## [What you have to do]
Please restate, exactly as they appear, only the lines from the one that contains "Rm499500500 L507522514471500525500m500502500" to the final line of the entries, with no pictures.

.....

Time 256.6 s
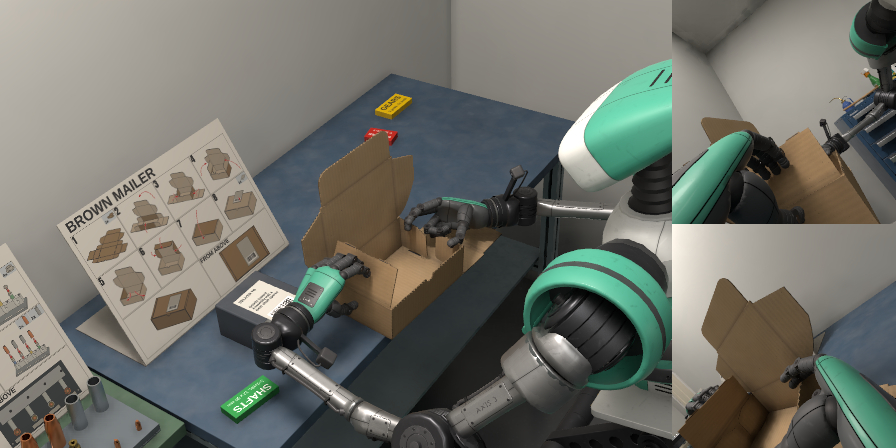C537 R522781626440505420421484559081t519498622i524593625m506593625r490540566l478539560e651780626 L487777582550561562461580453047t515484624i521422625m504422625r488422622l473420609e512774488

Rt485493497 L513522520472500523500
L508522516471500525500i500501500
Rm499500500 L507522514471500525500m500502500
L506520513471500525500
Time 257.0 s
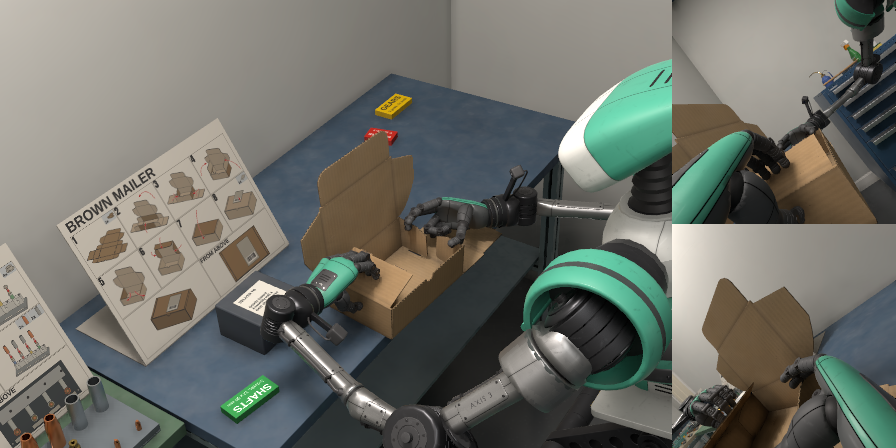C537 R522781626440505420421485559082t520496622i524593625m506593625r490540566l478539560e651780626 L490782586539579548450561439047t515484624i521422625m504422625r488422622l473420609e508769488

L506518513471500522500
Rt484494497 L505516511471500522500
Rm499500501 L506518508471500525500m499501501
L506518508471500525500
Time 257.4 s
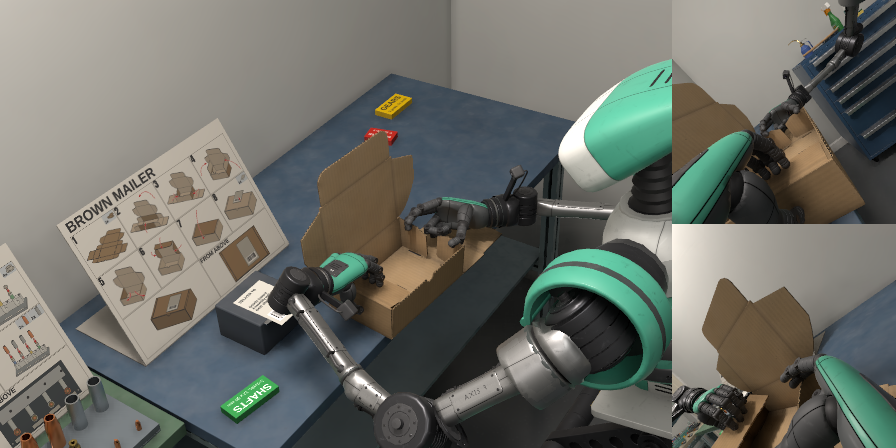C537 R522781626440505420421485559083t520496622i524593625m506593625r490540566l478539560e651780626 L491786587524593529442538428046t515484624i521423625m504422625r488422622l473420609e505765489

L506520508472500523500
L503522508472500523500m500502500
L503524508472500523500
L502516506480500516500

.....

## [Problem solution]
Rm499500500 L507522514471500525500m500502500
L506520513471500525500
Time 257.0 s
C537 R522781626440505420421485559082t520496622i524593625m506593625r490540566l478539560e651780626 L490782586539579548450561439047t515484624i521422625m504422625r488422622l473420609e508769488

L506518513471500522500
Rt484494497 L505516511471500522500
Rm499500501 L506518508471500525500m499501501
L506518508471500525500
Time 257.4 s
C537 R522781626440505420421485559083t520496622i524593625m506593625r490540566l478539560e651780626 L491786587524593529442538428046t515484624i521423625m504422625r488422622l473420609e505765489

L506520508472500523500
L503522508472500523500m500502500
L503524508472500523500
L502516506480500516500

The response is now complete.